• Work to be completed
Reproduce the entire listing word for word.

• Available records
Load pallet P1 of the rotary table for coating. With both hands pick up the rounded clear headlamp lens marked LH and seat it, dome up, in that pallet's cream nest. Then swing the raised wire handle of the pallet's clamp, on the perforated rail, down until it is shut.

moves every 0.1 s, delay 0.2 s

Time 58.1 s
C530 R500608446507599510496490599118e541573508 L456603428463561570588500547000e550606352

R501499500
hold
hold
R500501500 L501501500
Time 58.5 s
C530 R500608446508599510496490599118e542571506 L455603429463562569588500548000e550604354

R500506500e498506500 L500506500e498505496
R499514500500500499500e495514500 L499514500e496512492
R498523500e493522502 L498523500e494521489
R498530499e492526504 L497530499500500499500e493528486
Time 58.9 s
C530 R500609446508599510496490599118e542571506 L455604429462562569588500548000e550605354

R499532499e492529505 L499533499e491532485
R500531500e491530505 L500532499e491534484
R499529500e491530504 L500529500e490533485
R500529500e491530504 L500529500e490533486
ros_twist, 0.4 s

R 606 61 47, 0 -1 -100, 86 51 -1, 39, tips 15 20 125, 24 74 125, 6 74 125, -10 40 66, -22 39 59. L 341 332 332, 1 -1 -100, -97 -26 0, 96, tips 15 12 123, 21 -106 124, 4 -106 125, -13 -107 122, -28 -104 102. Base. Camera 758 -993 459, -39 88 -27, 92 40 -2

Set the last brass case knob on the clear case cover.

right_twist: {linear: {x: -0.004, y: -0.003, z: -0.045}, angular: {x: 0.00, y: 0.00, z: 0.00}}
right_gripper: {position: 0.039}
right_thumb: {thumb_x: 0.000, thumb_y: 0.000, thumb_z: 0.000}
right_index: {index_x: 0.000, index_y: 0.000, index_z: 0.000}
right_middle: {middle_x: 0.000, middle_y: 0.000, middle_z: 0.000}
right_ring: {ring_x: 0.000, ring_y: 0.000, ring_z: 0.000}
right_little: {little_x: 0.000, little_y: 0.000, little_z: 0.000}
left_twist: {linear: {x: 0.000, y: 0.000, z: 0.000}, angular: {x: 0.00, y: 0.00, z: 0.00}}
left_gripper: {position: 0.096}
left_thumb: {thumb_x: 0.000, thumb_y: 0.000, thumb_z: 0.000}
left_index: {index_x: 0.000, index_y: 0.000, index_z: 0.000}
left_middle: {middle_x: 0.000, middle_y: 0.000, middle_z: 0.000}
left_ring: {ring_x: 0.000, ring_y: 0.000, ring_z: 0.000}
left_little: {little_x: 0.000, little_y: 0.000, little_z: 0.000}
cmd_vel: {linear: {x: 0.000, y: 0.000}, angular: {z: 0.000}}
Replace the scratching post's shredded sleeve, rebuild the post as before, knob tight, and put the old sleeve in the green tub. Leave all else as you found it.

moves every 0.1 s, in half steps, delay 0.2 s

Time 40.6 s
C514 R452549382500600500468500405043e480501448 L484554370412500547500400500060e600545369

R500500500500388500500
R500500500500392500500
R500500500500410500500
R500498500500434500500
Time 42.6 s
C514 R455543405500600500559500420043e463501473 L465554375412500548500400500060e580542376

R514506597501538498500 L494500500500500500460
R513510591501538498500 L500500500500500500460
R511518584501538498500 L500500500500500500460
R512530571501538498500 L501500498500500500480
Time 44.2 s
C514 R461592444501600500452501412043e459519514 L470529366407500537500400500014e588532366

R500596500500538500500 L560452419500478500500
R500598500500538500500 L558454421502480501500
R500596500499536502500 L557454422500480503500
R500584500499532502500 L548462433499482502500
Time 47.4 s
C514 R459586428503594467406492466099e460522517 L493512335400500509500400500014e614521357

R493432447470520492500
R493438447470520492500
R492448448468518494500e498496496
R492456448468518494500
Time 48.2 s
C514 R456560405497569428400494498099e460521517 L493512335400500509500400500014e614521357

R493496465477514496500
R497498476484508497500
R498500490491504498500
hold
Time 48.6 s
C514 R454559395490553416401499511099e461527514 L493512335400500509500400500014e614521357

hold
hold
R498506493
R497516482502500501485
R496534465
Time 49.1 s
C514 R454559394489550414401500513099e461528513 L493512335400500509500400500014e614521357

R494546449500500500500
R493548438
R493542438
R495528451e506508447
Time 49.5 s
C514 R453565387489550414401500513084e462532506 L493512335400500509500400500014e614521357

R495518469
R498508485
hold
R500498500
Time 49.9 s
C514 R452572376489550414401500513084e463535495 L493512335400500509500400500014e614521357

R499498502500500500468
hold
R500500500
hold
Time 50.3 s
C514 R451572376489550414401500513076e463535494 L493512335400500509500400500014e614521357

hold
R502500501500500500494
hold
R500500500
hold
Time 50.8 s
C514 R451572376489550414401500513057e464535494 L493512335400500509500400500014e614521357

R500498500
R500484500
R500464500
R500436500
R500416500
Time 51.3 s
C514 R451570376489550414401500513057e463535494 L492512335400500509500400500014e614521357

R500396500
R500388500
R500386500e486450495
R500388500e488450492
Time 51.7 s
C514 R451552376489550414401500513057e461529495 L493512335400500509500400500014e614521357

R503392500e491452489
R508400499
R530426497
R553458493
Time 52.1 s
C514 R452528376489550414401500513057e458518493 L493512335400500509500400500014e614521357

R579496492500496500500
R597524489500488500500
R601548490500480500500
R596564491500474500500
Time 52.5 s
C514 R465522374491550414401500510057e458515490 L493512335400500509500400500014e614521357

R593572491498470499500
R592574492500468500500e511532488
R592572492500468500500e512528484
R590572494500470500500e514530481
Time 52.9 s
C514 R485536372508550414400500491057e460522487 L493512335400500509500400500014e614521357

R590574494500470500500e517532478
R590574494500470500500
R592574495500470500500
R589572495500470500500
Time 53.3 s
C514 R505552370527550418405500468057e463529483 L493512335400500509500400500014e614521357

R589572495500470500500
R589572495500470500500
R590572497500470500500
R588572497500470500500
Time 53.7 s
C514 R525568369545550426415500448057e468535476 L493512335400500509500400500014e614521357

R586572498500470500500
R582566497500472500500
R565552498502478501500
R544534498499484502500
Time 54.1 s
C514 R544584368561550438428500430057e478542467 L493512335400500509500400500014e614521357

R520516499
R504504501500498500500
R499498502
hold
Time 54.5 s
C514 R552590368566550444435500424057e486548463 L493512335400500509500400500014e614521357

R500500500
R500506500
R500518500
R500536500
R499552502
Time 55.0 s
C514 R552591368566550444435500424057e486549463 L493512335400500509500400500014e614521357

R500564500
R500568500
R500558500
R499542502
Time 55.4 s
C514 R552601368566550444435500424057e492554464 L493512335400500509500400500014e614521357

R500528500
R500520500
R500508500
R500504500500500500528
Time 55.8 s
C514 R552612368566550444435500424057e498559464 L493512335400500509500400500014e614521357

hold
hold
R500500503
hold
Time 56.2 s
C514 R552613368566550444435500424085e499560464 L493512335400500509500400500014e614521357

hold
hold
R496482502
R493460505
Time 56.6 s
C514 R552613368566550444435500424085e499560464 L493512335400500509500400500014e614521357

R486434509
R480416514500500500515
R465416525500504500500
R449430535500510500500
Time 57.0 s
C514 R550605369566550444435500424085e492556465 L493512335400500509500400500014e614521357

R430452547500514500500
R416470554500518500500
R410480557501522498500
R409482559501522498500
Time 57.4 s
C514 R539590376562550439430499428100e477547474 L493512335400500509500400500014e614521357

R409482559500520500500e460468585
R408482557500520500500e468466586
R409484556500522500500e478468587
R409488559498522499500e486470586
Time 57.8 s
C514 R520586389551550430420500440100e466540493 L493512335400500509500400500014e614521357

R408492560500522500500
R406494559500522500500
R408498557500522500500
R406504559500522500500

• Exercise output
Load pallet P1 of the rotary table for coating. With both hands pick up the rounded clear headlamp lens marked LH and seat it, dome up, in that pallet's cream nest. Then swing the raised wire handle of the pallet's clamp, on the perforated rail, down until it is shut.

moves every 0.1 s, delay 0.2 s

Time 58.1 s
C530 R500608446507599510496490599118e541573508 L456603428463561570588500547000e550606352

R501499500
hold
hold
R500501500 L501501500
Time 58.5 s
C530 R500608446508599510496490599118e542571506 L455603429463562569588500548000e550604354

R500506500e498506500 L500506500e498505496
R499514500500500499500e495514500 L499514500e496512492
R498523500e493522502 L498523500e494521489
R498530499e492526504 L497530499500500499500e493528486
Time 58.9 s
C530 R500609446508599510496490599118e542571506 L455604429462562569588500548000e550605354

R499532499e492529505 L499533499e491532485
R500531500e491530505 L500532499e491534484
R499529500e491530504 L500529500e490533485
R500529500e491530504 L500529500e490533486
ros_twist, 0.4 s

R 606 61 47, 0 -1 -100, 86 51 -1, 39, tips 15 20 125, 24 74 125, 6 74 125, -10 40 66, -22 39 59. L 341 332 332, 1 -1 -100, -97 -26 0, 96, tips 15 12 123, 21 -106 124, 4 -106 125, -13 -107 122, -28 -104 102. Base. Camera 758 -993 459, -39 88 -27, 92 40 -2

Set the last brass case knob on the clear case cover.

right_twist: {linear: {x: -0.004, y: -0.003, z: -0.045}, angular: {x: 0.00, y: 0.00, z: 0.00}}
right_gripper: {position: 0.039}
right_thumb: {thumb_x: 0.000, thumb_y: 0.000, thumb_z: 0.000}
right_index: {index_x: 0.000, index_y: 0.000, index_z: 0.000}
right_middle: {middle_x: 0.000, middle_y: 0.000, middle_z: 0.000}
right_ring: {ring_x: 0.000, ring_y: 0.000, ring_z: 0.000}
right_little: {little_x: 0.000, little_y: 0.000, little_z: 0.000}
left_twist: {linear: {x: 0.000, y: 0.000, z: 0.000}, angular: {x: 0.00, y: 0.00, z: 0.00}}
left_gripper: {position: 0.096}
left_thumb: {thumb_x: 0.000, thumb_y: 0.000, thumb_z: 0.000}
left_index: {index_x: 0.000, index_y: 0.000, index_z: 0.000}
left_middle: {middle_x: 0.000, middle_y: 0.000, middle_z: 0.000}
left_ring: {ring_x: 0.000, ring_y: 0.000, ring_z: 0.000}
left_little: {little_x: 0.000, little_y: 0.000, little_z: 0.000}
cmd_vel: {linear: {x: 0.000, y: 0.000}, angular: {z: 0.000}}
Replace the scratching post's shredded sleeve, rebuild the post as before, knob tight, and put the old sleeve in the green tub. Leave all else as you found it.

moves every 0.1 s, in half steps, delay 0.2 s

Time 40.6 s
C514 R452549382500600500468500405043e480501448 L484554370412500547500400500060e600545369

R500500500500388500500
R500500500500392500500
R500500500500410500500
R500498500500434500500
Time 42.6 s
C514 R455543405500600500559500420043e463501473 L465554375412500548500400500060e580542376

R514506597501538498500 L494500500500500500460
R513510591501538498500 L500500500500500500460
R511518584501538498500 L500500500500500500460
R512530571501538498500 L501500498500500500480
Time 44.2 s
C514 R461592444501600500452501412043e459519514 L470529366407500537500400500014e588532366

R500596500500538500500 L560452419500478500500
R500598500500538500500 L558454421502480501500
R500596500499536502500 L557454422500480503500
R500584500499532502500 L548462433499482502500
Time 47.4 s
C514 R459586428503594467406492466099e460522517 L493512335400500509500400500014e614521357

R493432447470520492500
R493438447470520492500
R492448448468518494500e498496496
R492456448468518494500
Time 48.2 s
C514 R456560405497569428400494498099e460521517 L493512335400500509500400500014e614521357

R493496465477514496500
R497498476484508497500
R498500490491504498500
hold
Time 48.6 s
C514 R454559395490553416401499511099e461527514 L493512335400500509500400500014e614521357

hold
hold
R498506493
R497516482502500501485
R496534465
Time 49.1 s
C514 R454559394489550414401500513099e461528513 L493512335400500509500400500014e614521357

R494546449500500500500
R493548438
R493542438
R495528451e506508447
Time 49.5 s
C514 R453565387489550414401500513084e462532506 L493512335400500509500400500014e614521357

R495518469
R498508485
hold
R500498500
Time 49.9 s
C514 R452572376489550414401500513084e463535495 L493512335400500509500400500014e614521357

R499498502500500500468
hold
R500500500
hold
Time 50.3 s
C514 R451572376489550414401500513076e463535494 L493512335400500509500400500014e614521357

hold
R502500501500500500494
hold
R500500500
hold
Time 50.8 s
C514 R451572376489550414401500513057e464535494 L493512335400500509500400500014e614521357

R500498500
R500484500
R500464500
R500436500
R500416500
Time 51.3 s
C514 R451570376489550414401500513057e463535494 L492512335400500509500400500014e614521357

R500396500
R500388500
R500386500e486450495
R500388500e488450492
Time 51.7 s
C514 R451552376489550414401500513057e461529495 L493512335400500509500400500014e614521357

R503392500e491452489
R508400499
R530426497
R553458493
Time 52.1 s
C514 R452528376489550414401500513057e458518493 L493512335400500509500400500014e614521357

R579496492500496500500
R597524489500488500500
R601548490500480500500
R596564491500474500500
Time 52.5 s
C514 R465522374491550414401500510057e458515490 L493512335400500509500400500014e614521357

R593572491498470499500
R592574492500468500500e511532488
R592572492500468500500e512528484
R590572494500470500500e514530481
Time 52.9 s
C514 R485536372508550414400500491057e460522487 L493512335400500509500400500014e614521357

R590574494500470500500e517532478
R590574494500470500500
R592574495500470500500
R589572495500470500500
Time 53.3 s
C514 R505552370527550418405500468057e463529483 L493512335400500509500400500014e614521357

R589572495500470500500
R589572495500470500500
R590572497500470500500
R588572497500470500500
Time 53.7 s
C514 R525568369545550426415500448057e468535476 L493512335400500509500400500014e614521357

R586572498500470500500
R582566497500472500500
R565552498502478501500
R544534498499484502500
Time 54.1 s
C514 R544584368561550438428500430057e478542467 L493512335400500509500400500014e614521357

R520516499
R504504501500498500500
R499498502
hold
Time 54.5 s
C514 R552590368566550444435500424057e486548463 L493512335400500509500400500014e614521357

R500500500
R500506500
R500518500
R500536500
R499552502
Time 55.0 s
C514 R552591368566550444435500424057e486549463 L493512335400500509500400500014e614521357

R500564500
R500568500
R500558500
R499542502
Time 55.4 s
C514 R552601368566550444435500424057e492554464 L493512335400500509500400500014e614521357

R500528500
R500520500
R500508500
R500504500500500500528
Time 55.8 s
C514 R552612368566550444435500424057e498559464 L493512335400500509500400500014e614521357

hold
hold
R500500503
hold
Time 56.2 s
C514 R552613368566550444435500424085e499560464 L493512335400500509500400500014e614521357

hold
hold
R496482502
R493460505
Time 56.6 s
C514 R552613368566550444435500424085e499560464 L493512335400500509500400500014e614521357

R486434509
R480416514500500500515
R465416525500504500500
R449430535500510500500
Time 57.0 s
C514 R550605369566550444435500424085e492556465 L493512335400500509500400500014e614521357

R430452547500514500500
R416470554500518500500
R410480557501522498500
R409482559501522498500
Time 57.4 s
C514 R539590376562550439430499428100e477547474 L493512335400500509500400500014e614521357

R409482559500520500500e460468585
R408482557500520500500e468466586
R409484556500522500500e478468587
R409488559498522499500e486470586
Time 57.8 s
C514 R520586389551550430420500440100e466540493 L493512335400500509500400500014e614521357

R408492560500522500500
R406494559500522500500
R408498557500522500500
R406504559500522500500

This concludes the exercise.